[Alumni-chat] students with mental health problems
alanbenard (alanbenard at pobox.com)
alumni-chat_forum at antiochians.org
Mon Aug 6 14:14:44 EDT 2007
Pam:
Thanks for your post and for the work you did to encourage due process and nuance in these decisions.
Here is a link to a description of how transcripts from the "mentally ill" were flagged and given due-process consideration by a committee at the time the poster worked at Antioch Admissions. I'm not in favor of severely ill people attending Antioch for the reasons you stated. However, I am also not in favor of the preemtive rejection of any applicant who admits to having been treated for depression.

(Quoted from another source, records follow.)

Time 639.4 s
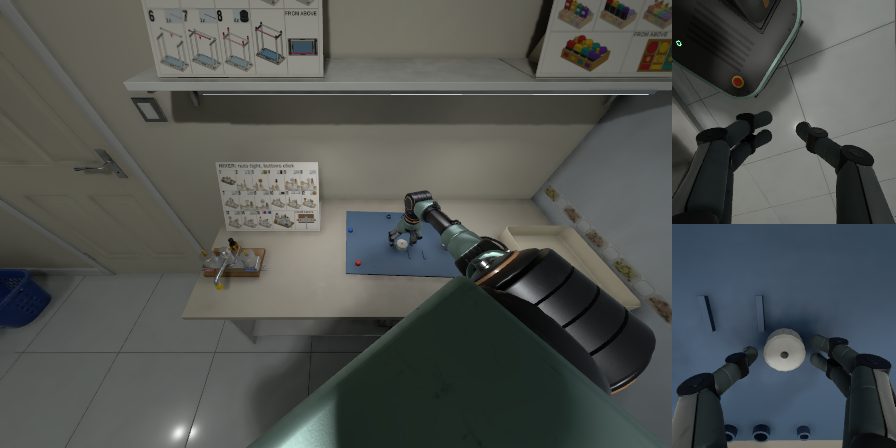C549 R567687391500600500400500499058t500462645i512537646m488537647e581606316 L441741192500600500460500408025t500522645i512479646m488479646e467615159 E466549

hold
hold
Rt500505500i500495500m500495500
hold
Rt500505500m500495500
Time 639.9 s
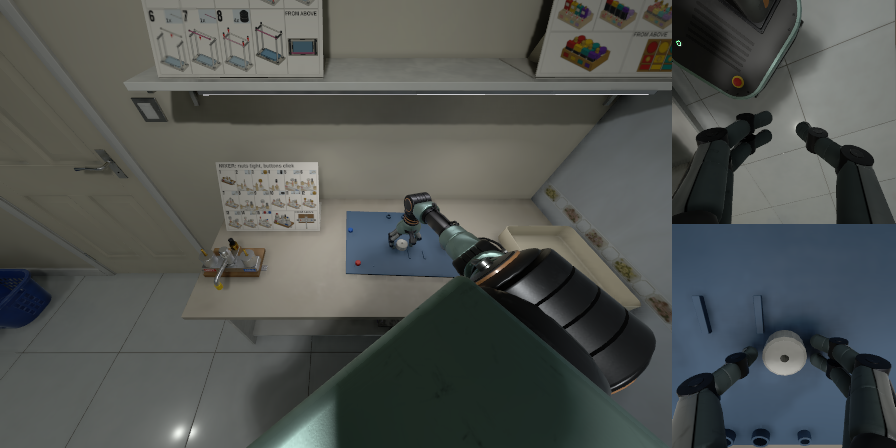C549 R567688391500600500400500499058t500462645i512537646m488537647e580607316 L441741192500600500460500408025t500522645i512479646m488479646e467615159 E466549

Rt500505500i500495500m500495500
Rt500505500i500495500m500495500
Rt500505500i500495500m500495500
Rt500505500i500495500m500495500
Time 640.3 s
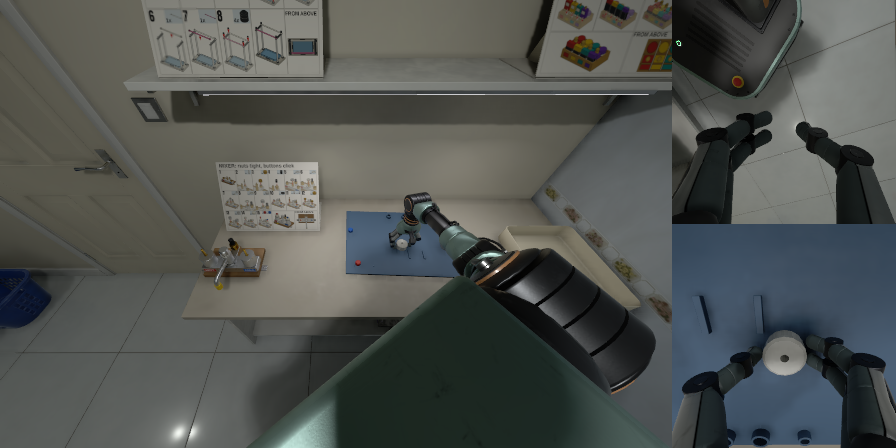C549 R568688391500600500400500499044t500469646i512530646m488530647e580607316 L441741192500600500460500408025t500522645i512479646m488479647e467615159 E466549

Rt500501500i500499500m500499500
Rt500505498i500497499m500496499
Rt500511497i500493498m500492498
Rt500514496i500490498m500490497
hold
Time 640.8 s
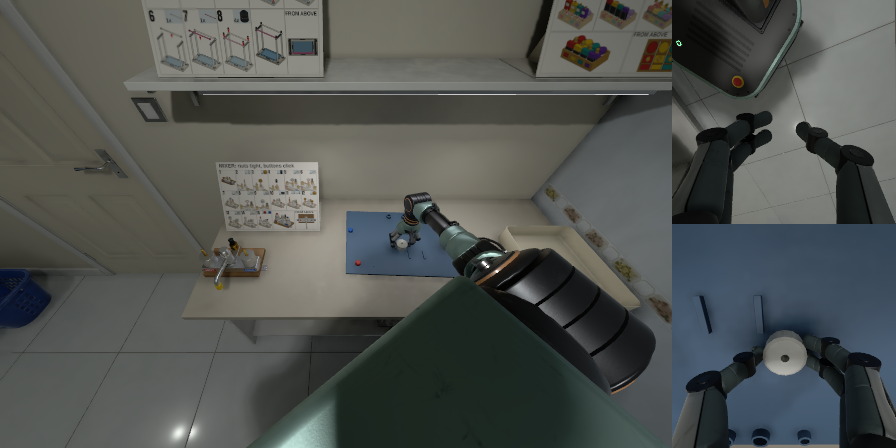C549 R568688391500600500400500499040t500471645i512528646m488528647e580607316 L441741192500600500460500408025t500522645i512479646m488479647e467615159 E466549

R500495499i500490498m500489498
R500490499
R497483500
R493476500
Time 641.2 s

http://antiochians.org/forum/viewtopic.php?pid=27332#p27332
An excerpt from the post, by Seth Gordon:
>Students with physical, learning or, mental disabilities that self-disclosed were flagged. In addition, anyone over 23 (or 25), low gpa, home-schooled (in absence of traditional evaluation materials like a transcript), or simply a poorly written essay or an essay with a disturbing or inapropriate topic were all flagged for Special Review. This committee allowed people like myself an opportunity for a second opinion from people who had more expertise and would ultimately be serving these students. Of course these criteria may have changed as may have the process.
>
>This committee had six members -- admissions, dean of students, academic support, counseling, a co-op faculty and an academic faculty. Being put in special review was not, in itself, a negative. This was an opportunity for the staff at the college to be sure of anyone who had special needs and for the institution to evaluate whether it had the capacity to serve this student within the confines of its resources. Some students were often quite easy to evaluate -- such as home -schoolers; others were more difficult. So for example a 24 year old student may have seemed benign but a 42 year old on a residential campus was important to consider --both for them and for the students.
The impression one is left with, given that the report in the Yellow Springs News is accurate, is that this process was short-circuited at the first reading of application.
There's a lot of pining for the "good old days" on this forum by some, and I guess that's what these folks mean -- unfair and presently illegal discrimination in the admission process without consideration by the college's professional staff under established due process. It sure was a lot more simple back then in those front porch and lemonade days.